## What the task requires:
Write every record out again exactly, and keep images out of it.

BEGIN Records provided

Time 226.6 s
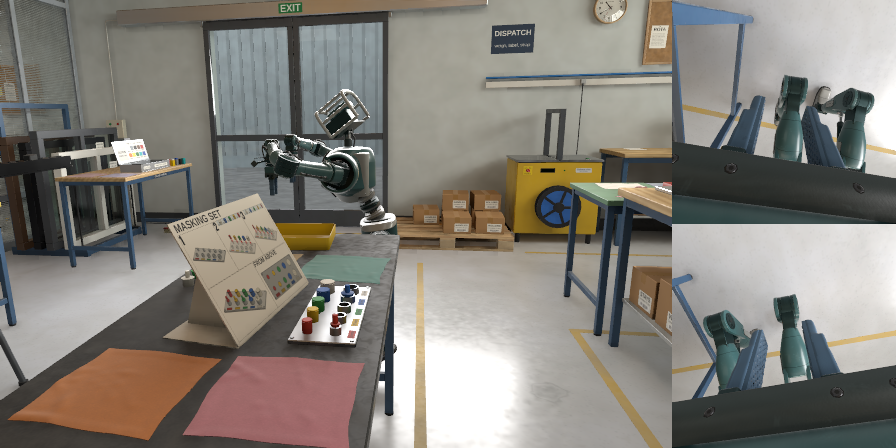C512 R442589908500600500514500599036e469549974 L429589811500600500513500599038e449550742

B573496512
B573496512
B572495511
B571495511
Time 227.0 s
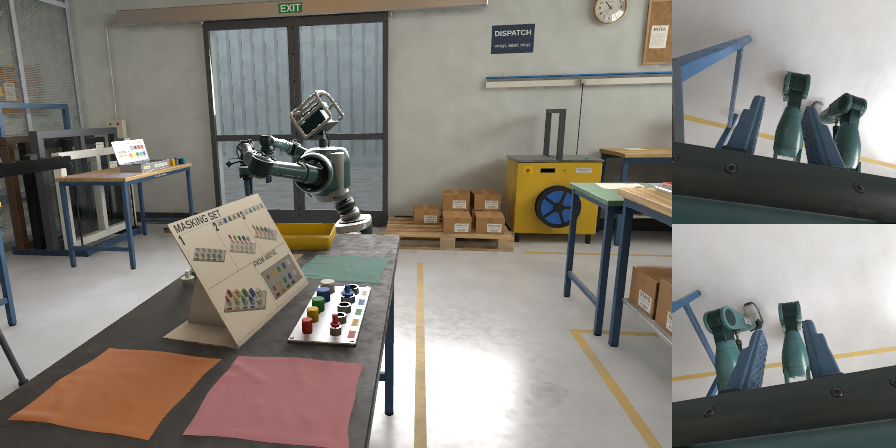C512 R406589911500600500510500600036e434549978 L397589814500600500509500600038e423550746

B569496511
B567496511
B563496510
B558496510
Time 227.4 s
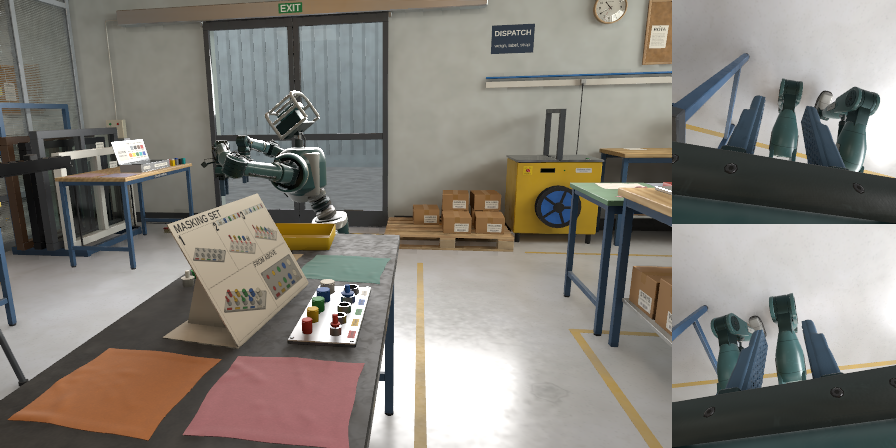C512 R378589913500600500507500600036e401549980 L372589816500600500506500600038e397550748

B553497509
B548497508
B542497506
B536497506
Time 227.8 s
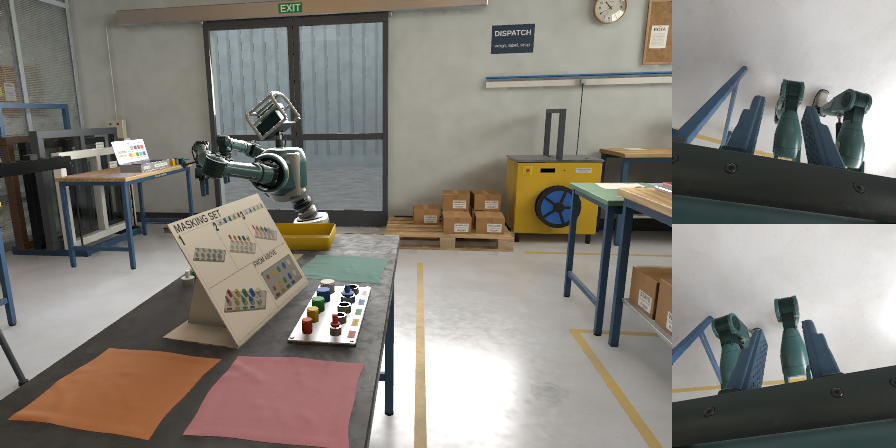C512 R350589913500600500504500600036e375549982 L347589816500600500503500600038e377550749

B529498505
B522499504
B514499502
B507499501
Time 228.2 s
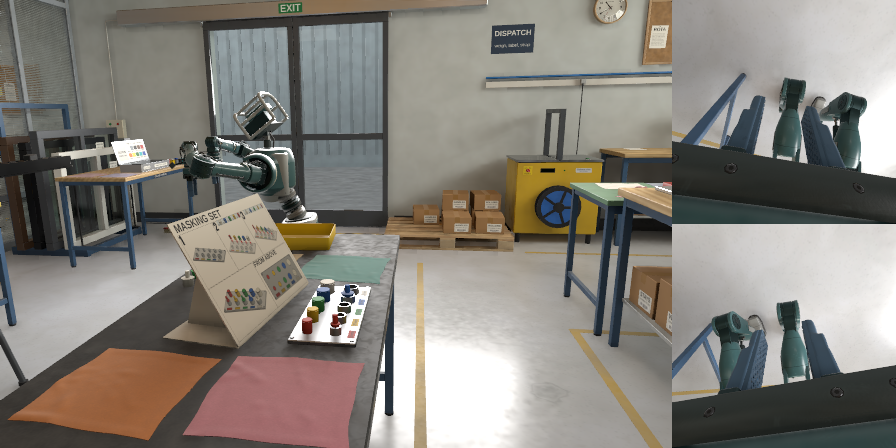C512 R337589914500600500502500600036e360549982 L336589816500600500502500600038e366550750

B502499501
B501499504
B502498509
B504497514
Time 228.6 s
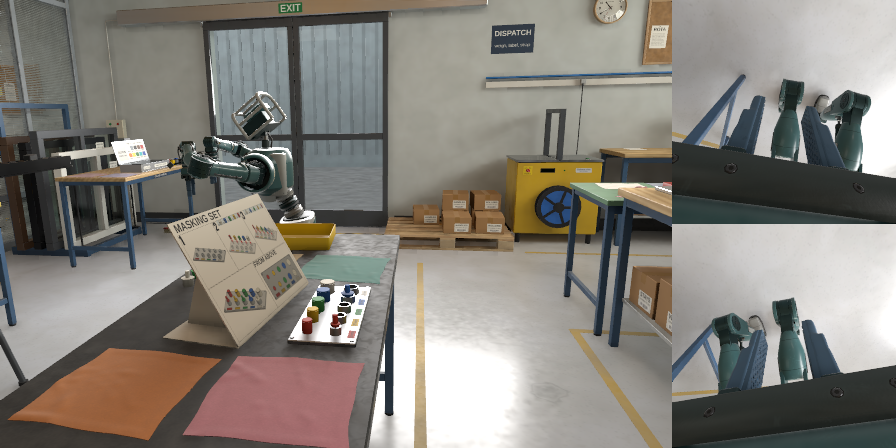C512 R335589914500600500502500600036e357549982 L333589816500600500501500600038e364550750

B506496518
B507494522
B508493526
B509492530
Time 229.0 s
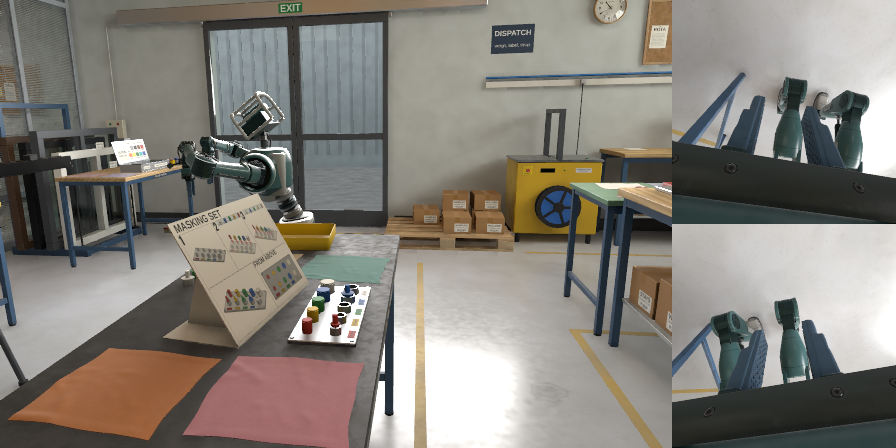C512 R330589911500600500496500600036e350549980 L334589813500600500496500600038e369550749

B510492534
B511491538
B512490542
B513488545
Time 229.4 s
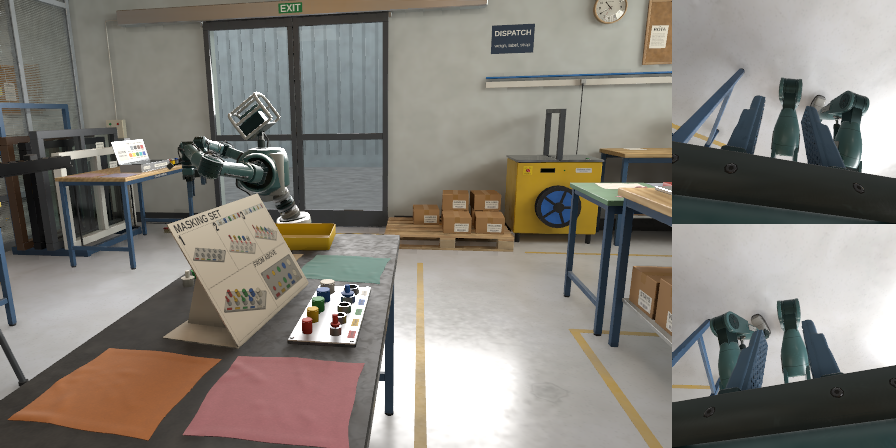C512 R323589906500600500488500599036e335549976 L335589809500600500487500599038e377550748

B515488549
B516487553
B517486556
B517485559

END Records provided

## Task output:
Time 226.6 s
C512 R442589908500600500514500599036e469549974 L429589811500600500513500599038e449550742

B573496512
B573496512
B572495511
B571495511
Time 227.0 s
C512 R406589911500600500510500600036e434549978 L397589814500600500509500600038e423550746

B569496511
B567496511
B563496510
B558496510
Time 227.4 s
C512 R378589913500600500507500600036e401549980 L372589816500600500506500600038e397550748

B553497509
B548497508
B542497506
B536497506
Time 227.8 s
C512 R350589913500600500504500600036e375549982 L347589816500600500503500600038e377550749

B529498505
B522499504
B514499502
B507499501
Time 228.2 s
C512 R337589914500600500502500600036e360549982 L336589816500600500502500600038e366550750

B502499501
B501499504
B502498509
B504497514
Time 228.6 s
C512 R335589914500600500502500600036e357549982 L333589816500600500501500600038e364550750

B506496518
B507494522
B508493526
B509492530
Time 229.0 s
C512 R330589911500600500496500600036e350549980 L334589813500600500496500600038e369550749

B510492534
B511491538
B512490542
B513488545
Time 229.4 s
C512 R323589906500600500488500599036e335549976 L335589809500600500487500599038e377550748

B515488549
B516487553
B517486556
B517485559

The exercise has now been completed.